Re: BDR OR MASTER SLAVE REPLICATION WITH REPMGR IS SUITABLE FOR LARGE ONLINE APPLICATION

From: "Day, Joseph" <jday(at)gisolutions(dot)us>
To: Alvaro Aguayo Garcia-Rada <aaguayo(at)opensysperu(dot)com>
Cc: soumitra bhandary <soumitra(dot)bhandary(at)hotmail(dot)com>, Rijo Roy <royvk6644(at)gmail(dot)com>, pgsql-admin(at)lists(dot)postgresql(dot)org, Prince Pathria <prince(dot)pathria(at)goevive(dot)com>, bdr-list(at)2ndquadrant(dot)com
Subject: Re: BDR OR MASTER SLAVE REPLICATION WITH REPMGR IS SUITABLE FOR LARGE ONLINE APPLICATION
Date: 2019-04-12 05:22:47
Message-ID: CAAFCUrUSfmYzWzK+F8dzhyGyN6EJmJ6u8D5AG_CVAwjTmY-EMQ@mail.gmail.com
Views: Raw Message | Whole Thread | Download mbox | Resend email
Thread:
Lists: pgsql-admin

:(
On Fri, Apr 12, 2019, 12:22 AM Alvaro Aguayo Garcia-Rada <
aaguayo(at)opensysperu(dot)com> wrote:

> Hi. Some comments on your questions. Hope it helps.
>
> 1. I had this problem many times in the past. It's not related to the log
> size, but to the wal segment size, apparently. More exactly, I experienced
> that problem each time I had a LARGE transaction(about 10M updates on one
> table an 60M-100M on another one, all in a single transaction). My solution
> was to modify my application in order to use smaller transactions(BTW, that
> large transaction was a bug anyway).
>
> Recently, I experienced a network outage between my 2 db nodes for about 6
> hours. When connection came back, both nodes started to replicate with no
> problem(Got lots of conflict resolution messages).
>
> So, I insist, this is probably more related to transaction size, not log
> size. An should not be a problem arising from network outage.
>
>
> 2. When the problem happened, I used bdr_init_copy. I consider it the
> fastest way.
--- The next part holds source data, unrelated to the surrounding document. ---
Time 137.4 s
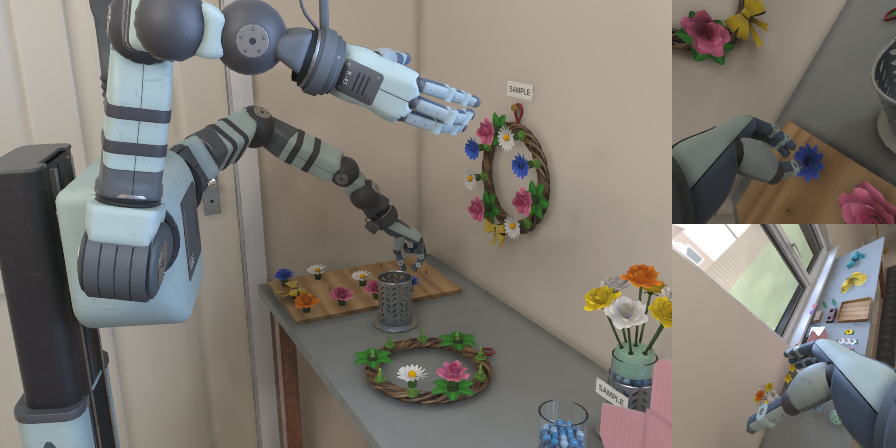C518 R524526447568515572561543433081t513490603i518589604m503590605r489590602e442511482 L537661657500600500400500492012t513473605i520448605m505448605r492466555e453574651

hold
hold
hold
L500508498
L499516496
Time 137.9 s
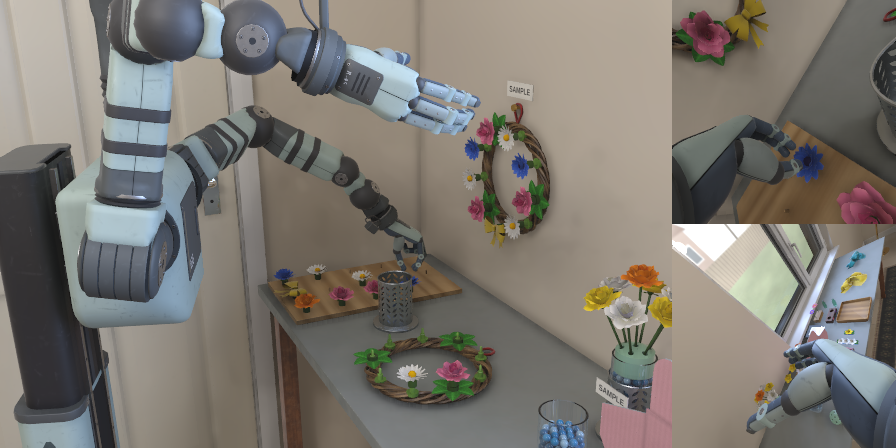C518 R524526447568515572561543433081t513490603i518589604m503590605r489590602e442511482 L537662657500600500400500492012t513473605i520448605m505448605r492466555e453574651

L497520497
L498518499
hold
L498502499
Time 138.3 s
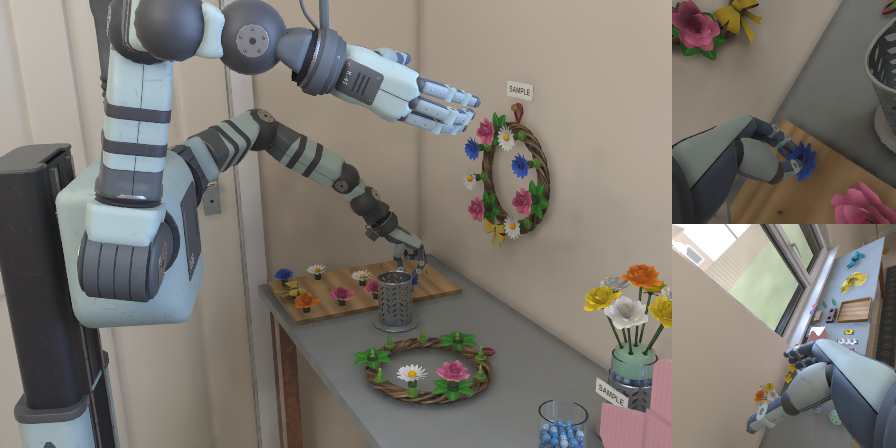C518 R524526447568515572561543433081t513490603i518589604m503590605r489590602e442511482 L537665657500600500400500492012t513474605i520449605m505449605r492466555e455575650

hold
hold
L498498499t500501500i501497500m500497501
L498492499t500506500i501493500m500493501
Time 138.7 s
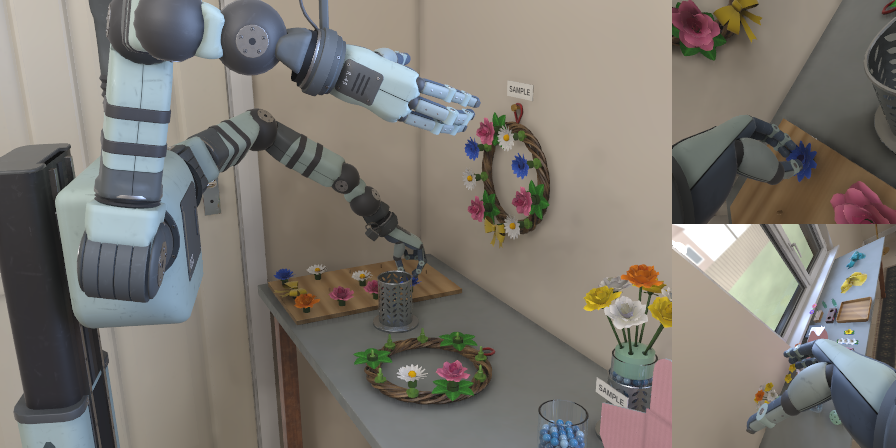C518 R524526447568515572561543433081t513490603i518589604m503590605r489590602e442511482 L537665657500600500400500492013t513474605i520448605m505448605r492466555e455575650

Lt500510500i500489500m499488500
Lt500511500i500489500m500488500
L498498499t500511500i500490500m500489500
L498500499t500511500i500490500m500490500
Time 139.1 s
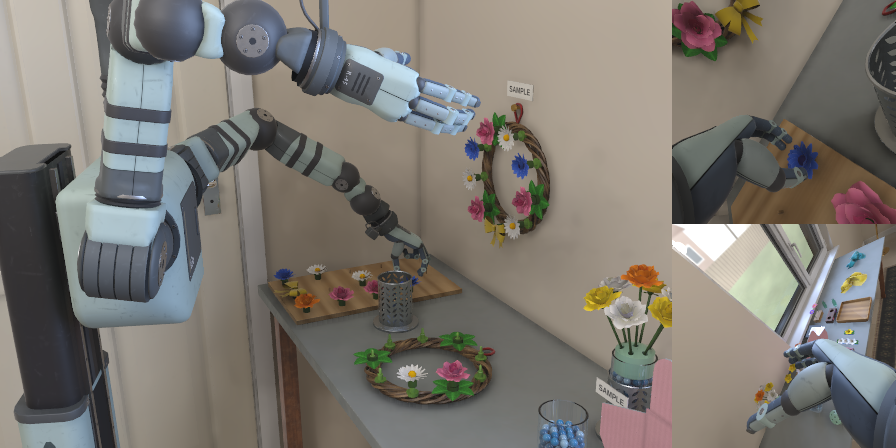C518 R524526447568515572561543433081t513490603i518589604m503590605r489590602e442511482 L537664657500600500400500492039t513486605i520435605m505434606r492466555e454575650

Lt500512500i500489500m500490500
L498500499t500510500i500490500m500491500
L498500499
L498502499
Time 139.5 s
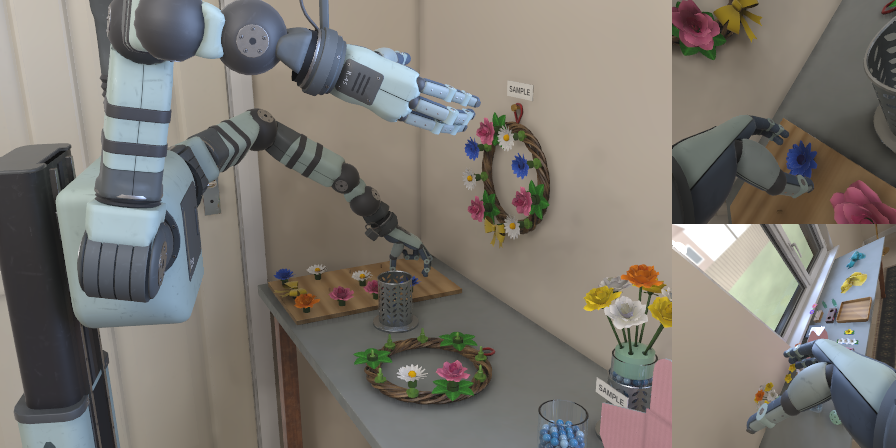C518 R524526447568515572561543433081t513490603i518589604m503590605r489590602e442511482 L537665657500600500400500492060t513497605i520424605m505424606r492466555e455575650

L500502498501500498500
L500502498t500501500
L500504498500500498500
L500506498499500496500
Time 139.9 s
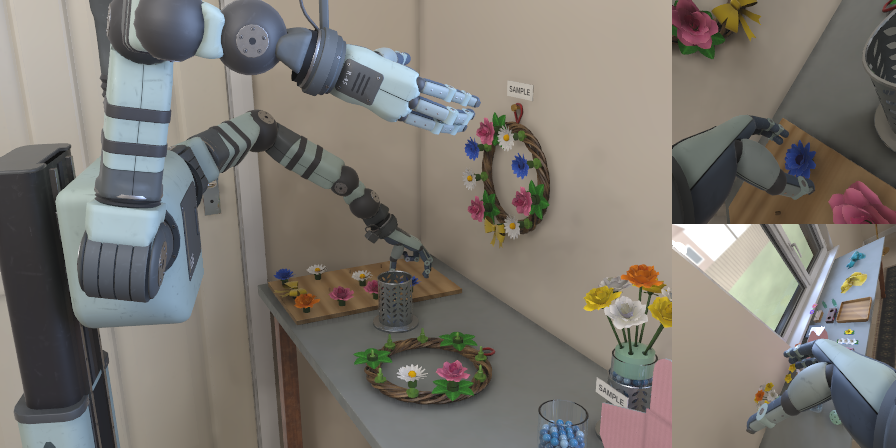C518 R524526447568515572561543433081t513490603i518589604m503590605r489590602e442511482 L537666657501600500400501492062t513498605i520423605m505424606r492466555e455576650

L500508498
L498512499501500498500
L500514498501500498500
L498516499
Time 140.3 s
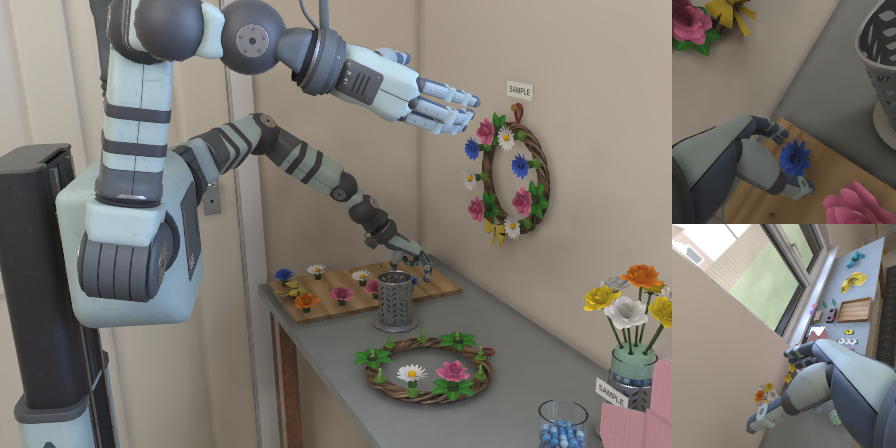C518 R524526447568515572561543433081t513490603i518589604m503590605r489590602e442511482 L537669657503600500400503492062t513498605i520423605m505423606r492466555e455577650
But that will only do if you can put down one of your database
> servers for a while(exact time depends on database size and network speed).
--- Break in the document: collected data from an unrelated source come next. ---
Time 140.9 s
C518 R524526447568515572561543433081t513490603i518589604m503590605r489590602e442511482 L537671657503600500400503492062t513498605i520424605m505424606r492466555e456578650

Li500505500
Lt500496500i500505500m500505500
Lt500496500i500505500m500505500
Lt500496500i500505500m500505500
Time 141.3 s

> If not, you would probably prefer to use bdr_group_join function, which can
> be run with postgres running on destination node. Also, while
> bdr_group_join function joins only a specific database to replication,
> bdr_init_copy setup replication for all bdr-enabled database on origin node.
>
>
> 3. BDR does replicate DDL. It has some restrictions(
> http://bdr-project.org/docs/stable/ddl-replication-statements.html), but
> should not be a problem. However, I would not recommend to use DDL on your
> application. First, because DDL replication requires full database lock,
> which will cause all transactions to wait until the DDL replication is
> completed on all nodes. Second, because, under some circumstances(still not
> have it really clear), DDL replication will hang up, and you will have to
> restart some of the nodes in order to be able to replicate DDL again. I
> recommend DDL replication only for sysadmin usage, and with caution. Also,
> because BDR is asynchronous, if you are about to run a sequence like this
> one:
>
> UPDATE tab SET col = 0;
> ALTER TABLE tab ALTER COLUMN col SET NOT NULL;
>
> You must wait a while before running the ALTER, because it could
> happen(has happened to me) that the ALTER starts when the UPDATE has not
> yet been replicated; that would cause a lock where postgres on any other
> node will try to replicate that DDL and will fail forever because the
> column still contains NULL values. The only solution I found was to run
> postgres in single user mode, and that is really dangerous if you are using
> BDR.
>
>
> 4. Your first case may not happen, because BDR will replicate transaction
> in order. For the second one, I've never ran into any similar case.
>
>
> In brief, while BDR is powerful and really useful, it's a little bit
> dangerous. "Use with caution". Also, you will probably have to tune your
> application so you won't run into BDR-specific problems.
>
> BTW, there is no exactly a "licensed version" and a "free/comunity
> version". 1.x is available freely, while 2.x was made available only to
> 2ndQuadrant customers. 3.x is currently on the same state, but it is
> supposed to be made publicly available, if I'm not wrong.
>
> Regards,
>
> Alvaro Aguayo
> Operations Manager
> Open Comb Systems E.I.R.L.
>
> (+51-1) 337-7813 Ext. 4002
> www.ocs.pe
>
> ----- Original Message -----
> From: "soumitra bhandary" <soumitra(dot)bhandary(at)hotmail(dot)com>
> To: "Rijo Roy" <royvk6644(at)gmail(dot)com>, pgsql-admin(at)lists(dot)postgresql(dot)org,
> "Prince Pathria" <prince(dot)pathria(at)goevive(dot)com>, bdr-list(at)2ndquadrant(dot)com
> Sent: Thursday, 11 April, 2019 21:50:50
> Subject: Re: BDR OR MASTER SLAVE REPLICATION WITH REPMGR IS SUITABLE FOR
> LARGE ONLINE APPLICATION
>
> Thanks for the response .
>
> Here is my observation / queries about BDR , correct me if I am missing
> anything . Any other issue with BDR if you guys faced let me know .
>
>
> 1. Due to any reason if replication is failing and replication log byte
> size reaches more than 1GB . Then corresponding replication slot become
> unresponsive and need to set up BDR again.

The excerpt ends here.